The Fed’s announcement regarding its Novel Activities Supervision Program makes clear that some state member banks that partner with non-banks to provide banking products and services to end customers through APIs will be viewed as “complex.” It’s not entirely clear yet what this means for banks and their fintech partners. We polled our team - many of whom have deep experience on the regulatory as well as corporate front - on what they think we can expect.
Patrick Haggerty, former regulator at the OCC and in-house counsel at Discover, says the new program signals “a much higher degree of coordination within the agency and across Reserve Banks on regulatory matters pertaining to state member banks that engage in the listed activities.” He believes that on balance this will be a positive for the industry. “Although the regulatory stance on specific issues won’t always be perfectly calibrated, clarity and consistency are essential ingredients for sustainable growth. Having a dedicated supervisory program with specialized resources should lead to more constructive interactions between banks and their exam teams. Heightened scrutiny of the listed activities was already here or well on its way, but even tough standards applied consistently and proportionately are better than loose standards that are applied unfairly due to lack of coordination or understanding. It’s much easier to make most of your field goals when the uprights aren’t moving!”

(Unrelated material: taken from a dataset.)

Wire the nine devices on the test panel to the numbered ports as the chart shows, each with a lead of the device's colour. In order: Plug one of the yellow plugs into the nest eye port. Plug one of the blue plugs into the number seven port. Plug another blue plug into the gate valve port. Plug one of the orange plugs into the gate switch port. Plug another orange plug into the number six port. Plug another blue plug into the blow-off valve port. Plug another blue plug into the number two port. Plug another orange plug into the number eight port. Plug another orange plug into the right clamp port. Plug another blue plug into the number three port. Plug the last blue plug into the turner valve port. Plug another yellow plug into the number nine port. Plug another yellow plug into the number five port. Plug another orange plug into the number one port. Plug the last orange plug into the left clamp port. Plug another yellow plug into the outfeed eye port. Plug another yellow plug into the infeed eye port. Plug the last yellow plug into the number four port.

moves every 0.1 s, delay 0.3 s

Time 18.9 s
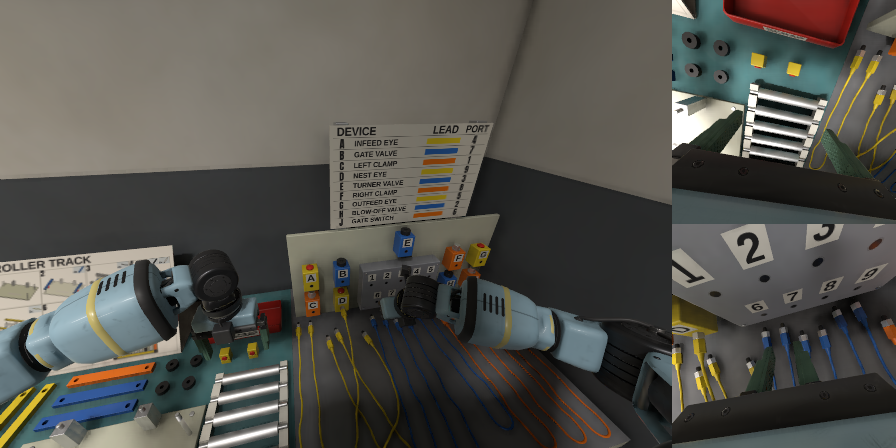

Tracy Basinger, former Head of Supervision at the Federal Reserve Bank of San Francisco, agrees the guidance is a much needed step in the right direction. “Scrutiny of banks engaging in BaaS, crypto or distributed ledger activities has been increasing significantly as the risks of doing so were viewed as high. But, understanding of the business models and resultant risks was generally lagging in many areas,” she said. “With this new program banks will now have examiners on their supervisory teams who better understand the bank’s activities and can better assess risks and risk management practices. Banks should also benefit from these examiners having a broad national perspective on their activities in these areas, allowing them to better assess risks at each individual bank. What is most encouraging to me is that the Fed intends to engage broadly with external experts to better stay abreast of emerging issues. Making this engagement a formal part of the program is a great way to help regulators keep pace with change in the industry.”
Christina Hunt-Fuhr, former Chief Compliance Officer and SVP, Regulatory Affairs at Green Dot Corporation, highlighted the increased expectations banks should anticipate. She noted that while these banks won’t be moved to a separate supervisory portfolio, “their designation as “complex” suggests that the supervisory approach to these banks may now be more akin to the approach used for large banks, which includes continuous monitoring activities and target reviews (up to 3 target reviews per year, plus a full scope examination) versus the approach used for community banks, which typically involves one point in time review that is done as part of the full scope examination. In Christina’s experience, “the ‘complex designation’ also suggests that regulatory expectations for these banks will be much higher, particularly in the area of risk management.”
Mary Dent, former CEO of Green Dot Bank; former General Counsel of SVB Financial Group/Silicon Valley Bank, and Board Member, Banking Circle U.S., also noted the increased burden this program will entail in terms of the time, energy and resources the enhanced supervision will require from banks, but sees it as an opportunity: “It reminds me of the beginning of Great Expectations: Is this the best of times? Or the worst of times? If I ran a novel bank, I’d start doing all I could to make the former true. Why? Because I’d take a smart, well informed regulator any day. Yes, they’d challenge me more and take more time, energy, and resources. And yes, sometimes I’d chafe at questions that are hard to answer or that I don’t think get to the right point. But I’d take that pain in return for having a regulator who can help me see my blind spots and who’s focused on learning to see their blind spots. I’d take the pain for a regulator who’s less prone to unpredictable swings or going down unproductive rabbit holes. And I’d take the pain if it meant banks like mine were less at risk from a ‘race to the bottom’ by banks that aren’t serious about doing things right. Of course, consolidating supervision won’t inevitably lead to my optimistic outcome … which is why ‘the worst of times’ is a real possibility. But at least it creates a structure that’s more likely to get to a good outcome than regulating ‘novel’ banks like ‘normal’ banks, and hoping that individual supervisory teams are up to the task.”